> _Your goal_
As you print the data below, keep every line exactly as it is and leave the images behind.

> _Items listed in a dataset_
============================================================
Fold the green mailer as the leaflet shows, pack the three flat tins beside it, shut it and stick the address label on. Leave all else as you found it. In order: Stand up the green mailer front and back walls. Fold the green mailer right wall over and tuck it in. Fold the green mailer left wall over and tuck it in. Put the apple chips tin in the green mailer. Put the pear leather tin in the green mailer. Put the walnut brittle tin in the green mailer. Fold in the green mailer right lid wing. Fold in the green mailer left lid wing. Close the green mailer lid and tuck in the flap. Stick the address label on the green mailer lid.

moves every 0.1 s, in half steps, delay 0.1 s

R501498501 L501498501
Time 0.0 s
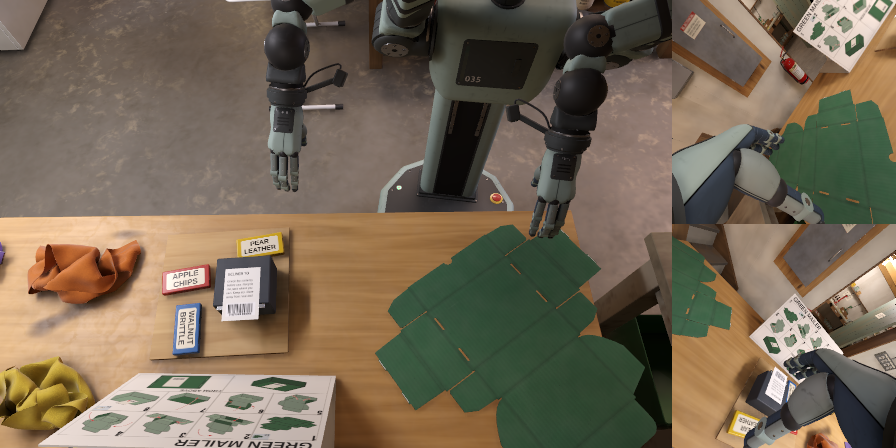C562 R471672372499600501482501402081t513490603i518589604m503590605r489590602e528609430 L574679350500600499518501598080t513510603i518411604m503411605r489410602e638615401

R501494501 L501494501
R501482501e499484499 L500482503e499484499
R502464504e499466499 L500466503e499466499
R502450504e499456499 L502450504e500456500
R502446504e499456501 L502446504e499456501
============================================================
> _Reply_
Fold the green mailer as the leaflet shows, pack the three flat tins beside it, shut it and stick the address label on. Leave all else as you found it. In order: Stand up the green mailer front and back walls. Fold the green mailer right wall over and tuck it in. Fold the green mailer left wall over and tuck it in. Put the apple chips tin in the green mailer. Put the pear leather tin in the green mailer. Put the walnut brittle tin in the green mailer. Fold in the green mailer right lid wing. Fold in the green mailer left lid wing. Close the green mailer lid and tuck in the flap. Stick the address label on the green mailer lid.

moves every 0.1 s, in half steps, delay 0.1 s

R501498501 L501498501
Time 0.0 s
C562 R471672372499600501482501402081t513490603i518589604m503590605r489590602e528609430 L574679350500600499518501598080t513510603i518411604m503411605r489410602e638615401

R501494501 L501494501
R501482501e499484499 L500482503e499484499
R502464504e499466499 L500466503e499466499
R502450504e499456499 L502450504e500456500
R502446504e499456501 L502446504e499456501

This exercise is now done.